4th century Raising of Lazarus Fresco (Christ with magic wand) Catacomb cubiculum O, Rome

(Photo:  4th century Raising of Lazarus Fresco ((Christ with magic wand)) Catacomb cubiculum O, Rome)

Although the display of overwrought evangelical histrionics reached a new, modern height with the opening of the Harry Potter universe, their pop paranoia is nothing new. For those of us old enough to remember, the same demographics were issuing warnings about Superman, who they saw as a rival to their Lord and Savior (the mythological underpinnings of the DC character were undoubtedly inspired by Christ origin Gospel narratives).

In A Search For Solitude, Journals 1952-1960, Thomas Merton lists “distrust and rejection of emotional symbolism of art,” as an unfortunate tenet of contemporary Western Christianity.

Earlier, in Run To The Mountains. Journals 1939-1941, ” Merton wrote:  “It is one of the singular disgraces attached to Catholics as a social group that they, who once nourished with their Faith and their Love of God the finest culture the world ever saw, are now content with absolutely the worst art, the worst writing, the worst music, the worst everything that has ever made anybody throw up. All this, far from being caused by their Faith, only weakens and ruins their Faith. It is something of a Middle Class culture which is poisoning the Faith instead of slaking our thirst to honor God. And those who cannot distinguish what is bourgeoisie, in what they believe, from what is Christian are crucifying God all over again with their trivial, complacent ignorance and bad taste and materialism and injustice.”

4th century sarcophagus depicting Jesus using a wand to raise Lazarus from the dead

(Photo: 4th century sarcophagus depicting Jesus using a wand to raise Lazarus from the dead)

In addition to Western Christian suspicion of imagery is a preferential illiteracy toward the history and traditions of their professed religion. The most common contemporary image of the Corpus Christie, was almost unheard of in the first five centuries of Christianity.

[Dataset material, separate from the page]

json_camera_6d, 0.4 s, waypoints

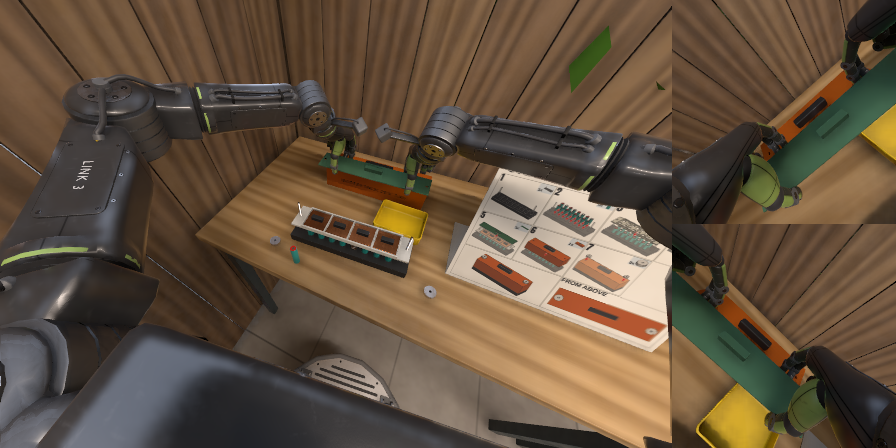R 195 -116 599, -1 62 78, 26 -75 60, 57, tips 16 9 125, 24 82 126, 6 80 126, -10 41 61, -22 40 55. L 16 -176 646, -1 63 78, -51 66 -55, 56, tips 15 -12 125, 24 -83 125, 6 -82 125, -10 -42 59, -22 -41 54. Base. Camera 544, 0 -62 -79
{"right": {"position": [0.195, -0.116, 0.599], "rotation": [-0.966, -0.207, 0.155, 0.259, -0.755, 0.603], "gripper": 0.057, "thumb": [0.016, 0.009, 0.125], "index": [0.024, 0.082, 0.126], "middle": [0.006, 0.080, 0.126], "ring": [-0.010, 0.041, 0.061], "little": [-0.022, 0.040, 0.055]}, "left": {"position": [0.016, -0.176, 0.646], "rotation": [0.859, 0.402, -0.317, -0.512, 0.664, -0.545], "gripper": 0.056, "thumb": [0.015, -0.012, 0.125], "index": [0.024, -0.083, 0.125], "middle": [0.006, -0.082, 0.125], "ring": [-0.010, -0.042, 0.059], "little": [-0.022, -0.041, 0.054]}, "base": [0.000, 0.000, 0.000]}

In the borrowing of pagan imagery, it strongly appears that early Christians had no delusional denial of or trepidation toward mythological metaphors, as John Dominic Crossan astutely observes:

“My point, once again, is not that those ancient people told literal stories and we are now smart enough to take them symbolically, but that they told them symbolically and we are now dumb enough to take them literally.”

John Dominic Crossan, Who is Jesus? Answers to Your Questions About the Historical Jesus.

Early catacomb art (3rd to 5th centuries) of Christ performing miracles. Going from let to right, images 1 (raising of Lazarus), 3,5 (raising of Lazarus) and 6 depict Christ using a magic wand-like tool to perform miracles

(Photo: Early catacomb art, 3rd to 5th centuries, of Christ performing miracles. Going from let to right, images 1 ((raising of Lazarus)), 3,5 ((raising of Lazarus)) and 6 depict Christ using a magic wand-like tool to perform miracles)

Rather than voyeuristically focusing on a sadistic, gruesome murder of a deity, early Christians most often depicted a beardless, joyful, boyish Jesus as good shepherd and magician performing miracles with the symbol of a wand. Of course the wand as a tool to expel magical feats pre-existed Christendom and the most prominent examples are found in the classical Greek God Hermes and Roman God Mercury.

Magic was a vital motif in the ancient world and there is undoubtedly something of an ecumenical spirit in early Christian iconography, which joins together the tradition of Moses’ staff with Hermes’ wand. Of course, no mention is made of Christ using a wand in the New Testament, but we also have to keep a mind that a Biblical Christianity would have been virtually unknown during the religion’s first millennium. Christ as a first century Harry Potter certainly is more convivial, entertaining, and edifying than Mel Gibson’s Dolores Umbridge-like dying slab of bloodied raw hamburger nailed to a tree.

When, as they often do, contemporary fundamentalist Christians wax nostalgic for a “return to the early Church,” it is, perhaps a good thing that they do so in naiveté because with a tour through the catacombs and unveiling of Christ the magician in frescos and sarcophagi, they may not like what they find.